Luckov popped up from behind the parked car and unloaded two rounds in the general direction of the MACE troops, who leaped desperately down into cover as a hail of buckshot hammered the warehouse doors.
Ethan lunged forward, reaching a low wall no more than twenty feet from the warehouse before he took aim and fired off four rounds at the brickwork behind which the guards had disappeared. Bullets whipped past in response, zipping and twanging as they ricocheted off the car beside him.
“Keep them down!” Ethan shouted to Aaron.
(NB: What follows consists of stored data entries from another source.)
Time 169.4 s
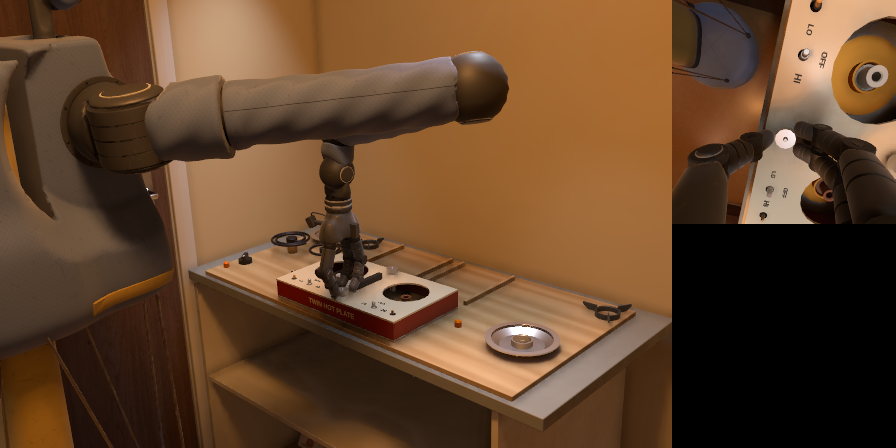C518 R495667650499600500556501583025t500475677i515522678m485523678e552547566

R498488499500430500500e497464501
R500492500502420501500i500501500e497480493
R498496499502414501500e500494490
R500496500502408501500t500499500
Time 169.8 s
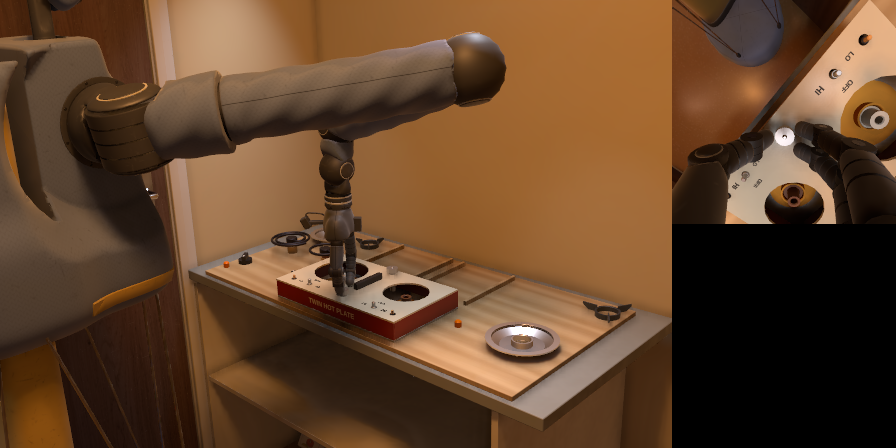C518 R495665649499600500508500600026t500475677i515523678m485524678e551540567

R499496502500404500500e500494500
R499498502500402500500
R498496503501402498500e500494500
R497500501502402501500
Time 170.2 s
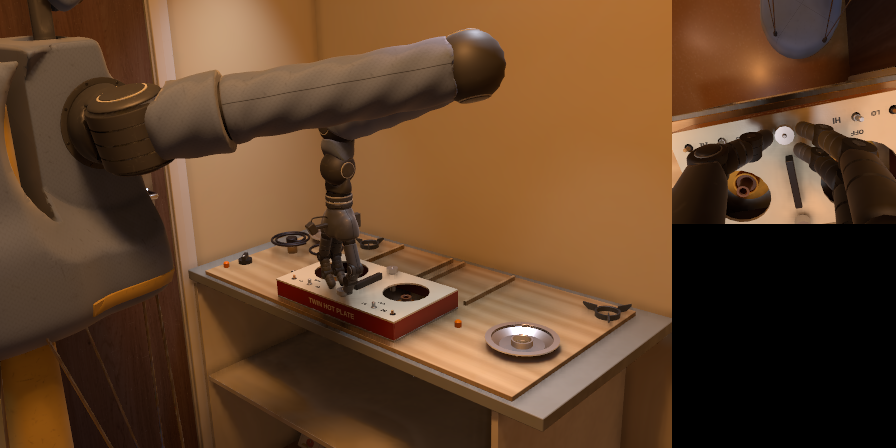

The Israeli popped up again, letting both barrels fly this time before rushing forward and ducking into a narrow alley almost opposite the warehouse. Firing by sections, Ethan and Aaron edged closer to the two men, flanking and pinning them down.
Aaron fired again, causing both guards to remain out of sight. Ethan was about to fire and advance when the doors to the warehouse suddenly burst open and four suited figures rushed out into the sunlight, firing as they moved. Ethan cursed, ducking back down as bullets shattered masonry all around him.
“Balls.”
Griffiths shot Ethan a dirty look.
“Cover Aaron!” Ethan shouted. “Try pulling the trigger!”
Griffiths angrily let fly a half-dozen rounds in the general direction of the warehouse as they began falling back.
“We’re outnumbered.”
Ethan cursed, retreating alongside Griffiths and firing as he went. Aaron Luckov was coming back toward them between bursts of automatic fire when the MACE vehicle appeared behind them, tires screeching as it pulled into the street.
“Enemy rear!”
Luckov’s warning was audible even above the clattering automatic fire.
Ethan whirled, firing off three rounds at the vehicle as it skidded to a halt and a half-dozen MACE troops dispersed from within and took up firing positions on either side of the street.
“We’re surrounded!” Griffiths shouted, his voice high in alarm.
“Stay low!” Ethan countered, shouting out across the street to Luckov. “Where does that alley go?”
Luckov fired a single shot that burst one of the front tires of the MACE vehicle before shaking his head at Ethan. Clearly, there was no escape to be had down the alleyway.